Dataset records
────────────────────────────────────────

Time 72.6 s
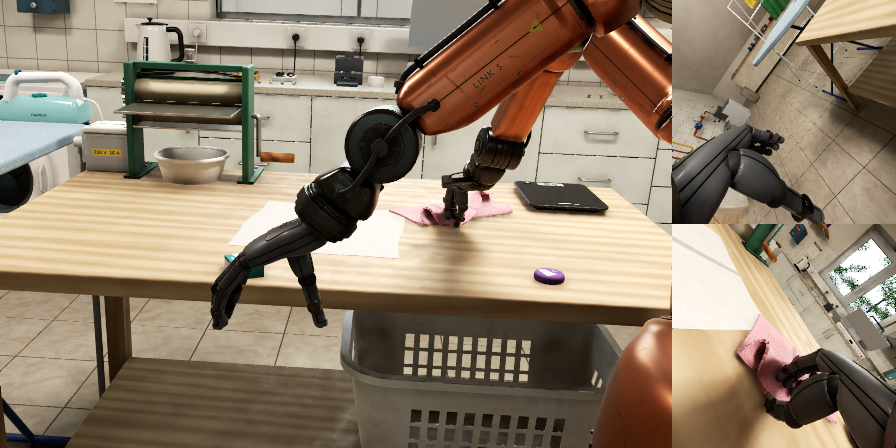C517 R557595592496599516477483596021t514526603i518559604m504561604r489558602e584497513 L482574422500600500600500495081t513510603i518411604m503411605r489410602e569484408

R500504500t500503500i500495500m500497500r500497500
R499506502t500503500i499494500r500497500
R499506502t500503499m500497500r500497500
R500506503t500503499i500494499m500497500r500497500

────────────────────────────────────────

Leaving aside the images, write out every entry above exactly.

Time 72.6 s
C517 R557595592496599516477483596021t514526603i518559604m504561604r489558602e584497513 L482574422500600500600500495081t513510603i518411604m503411605r489410602e569484408

R500504500t500503500i500495500m500497500r500497500
R499506502t500503500i499494500r500497500
R499506502t500503499m500497500r500497500
R500506503t500503499i500494499m500497500r500497500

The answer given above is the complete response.